Sophisticated technologies define modern food production. Simultaneously, improving quality, safety, and security remain critical issues in food industry. Process control and automation regularly appear among the top priorities identified in food engineering. Advanced monitoring and control systems are developed to facilitate automation and flexible food manufacturing.
OptoMotive´s cameras not only improve the quality, but also reduce product waste and increase throughput.
• defect inspection,
• contamination inspection,
• automated filling lines control,
• sorting of bottles/crates in correct sizes and variants,
• hygiene inspection,
• fill level inspection,
• label inspection,
• control of bottle cap placement,
• foreign objects inspection,
• sorting of fruit and vegetables,
• sorting of nuts, coffee beans and rice,
• cookie shape inspection,
• bread dough shape inspection,
• making of cuts on bread,
• measuring the height of chocolates,
• verifying the volume of a block of cheese.

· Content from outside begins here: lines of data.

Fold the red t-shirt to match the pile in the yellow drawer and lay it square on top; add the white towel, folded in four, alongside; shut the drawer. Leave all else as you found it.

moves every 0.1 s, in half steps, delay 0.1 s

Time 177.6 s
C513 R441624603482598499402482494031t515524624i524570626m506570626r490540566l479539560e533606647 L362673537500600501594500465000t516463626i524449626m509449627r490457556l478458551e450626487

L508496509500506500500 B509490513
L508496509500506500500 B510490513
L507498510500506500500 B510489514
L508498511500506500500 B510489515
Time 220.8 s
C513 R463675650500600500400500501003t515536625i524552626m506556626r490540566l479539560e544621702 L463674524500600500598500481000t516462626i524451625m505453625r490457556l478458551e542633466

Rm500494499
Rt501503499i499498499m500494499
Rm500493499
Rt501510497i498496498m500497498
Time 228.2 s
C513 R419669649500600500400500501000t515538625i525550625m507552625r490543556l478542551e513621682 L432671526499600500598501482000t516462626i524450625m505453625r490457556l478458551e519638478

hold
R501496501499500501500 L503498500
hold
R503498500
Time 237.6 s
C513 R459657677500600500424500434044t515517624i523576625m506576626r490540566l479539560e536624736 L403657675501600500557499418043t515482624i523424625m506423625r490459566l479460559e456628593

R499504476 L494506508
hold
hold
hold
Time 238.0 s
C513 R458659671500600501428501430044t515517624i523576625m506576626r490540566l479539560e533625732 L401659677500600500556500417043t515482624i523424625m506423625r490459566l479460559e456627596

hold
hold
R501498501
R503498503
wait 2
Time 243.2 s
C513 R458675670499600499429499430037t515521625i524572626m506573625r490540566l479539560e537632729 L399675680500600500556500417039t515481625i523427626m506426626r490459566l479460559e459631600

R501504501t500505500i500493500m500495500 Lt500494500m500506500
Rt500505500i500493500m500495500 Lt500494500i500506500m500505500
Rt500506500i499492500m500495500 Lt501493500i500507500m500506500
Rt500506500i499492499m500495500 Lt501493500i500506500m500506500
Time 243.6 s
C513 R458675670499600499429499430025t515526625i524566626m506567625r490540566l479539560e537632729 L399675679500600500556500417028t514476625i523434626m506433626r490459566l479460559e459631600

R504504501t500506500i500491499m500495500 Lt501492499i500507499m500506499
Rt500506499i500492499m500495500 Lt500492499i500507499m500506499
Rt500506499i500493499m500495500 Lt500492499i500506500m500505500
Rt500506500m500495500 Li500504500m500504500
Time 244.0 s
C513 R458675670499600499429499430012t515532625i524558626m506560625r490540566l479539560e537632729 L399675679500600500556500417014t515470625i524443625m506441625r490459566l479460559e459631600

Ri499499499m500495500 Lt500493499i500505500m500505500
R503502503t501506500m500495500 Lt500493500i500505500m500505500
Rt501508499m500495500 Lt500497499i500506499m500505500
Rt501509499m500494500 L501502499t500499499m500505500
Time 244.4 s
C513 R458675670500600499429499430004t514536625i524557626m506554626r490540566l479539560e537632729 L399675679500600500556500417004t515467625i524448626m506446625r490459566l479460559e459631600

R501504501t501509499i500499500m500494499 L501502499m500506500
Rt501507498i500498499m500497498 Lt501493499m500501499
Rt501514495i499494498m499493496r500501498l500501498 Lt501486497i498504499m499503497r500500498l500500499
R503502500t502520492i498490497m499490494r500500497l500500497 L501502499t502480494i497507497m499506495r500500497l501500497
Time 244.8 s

In every automated process, computer vision is needed to automate productions and to improve quality and throughput. Bread making, too, has become a fully automated industrial process in modern factories. One might wonder where to find applications of computer vision in automated bread baking. But there are actually numerous examples.
One of the examples really stands out for its complexity and actuality. Bread loafs have different cuts on top. Bakeries use their own distinctive pattern to mark their products. This way they know what kind of recipe was used to bake it, and which store it has to go to. Making cuts on the top side of the dough before baking is a simple task for a human, but not so easy for a robot. If the robot wants to cut the dough precisely, it needs the precise trajectory of its knife. But dough position and shape varies.
How can this be dealt with? The best way is to perform a 3D measurement of the dough. For this purpose, a laser line projector, an FPGA-based camera with laser triangulation core, which does image processing and outputs only profiles instead of images, are needed. These profiles are used to generate a 3D model of dough in its real coordinates. Such a 3D model is basis for calculation of robotic knife trajectory. It's as simple as that.
In order remain competitive the rest of the world, crop harvesting in Europe is becoming a fully automated process. How can we make sure that the individual vegetables or pieces of fruit are of good quality and ready to be sold? A single rotten item in a crate or basket can spoil all the others before they reach customers. Computer vision can be employed to solve this problem.
People usually rely on the colour of vegetables to determine their quality. For this application, the colour reproduction of a vision system’s camera is essential. In such a camera, sensors with high resolution and brilliant colours have to be used.
When this camera is FPGA-based, the on-board FPGA contains an image processing engine to distinguish between good and bad vegetables. The camera passes information on the quality of the product to a controller, which throws away rotten ones, or sorts products in different baskets.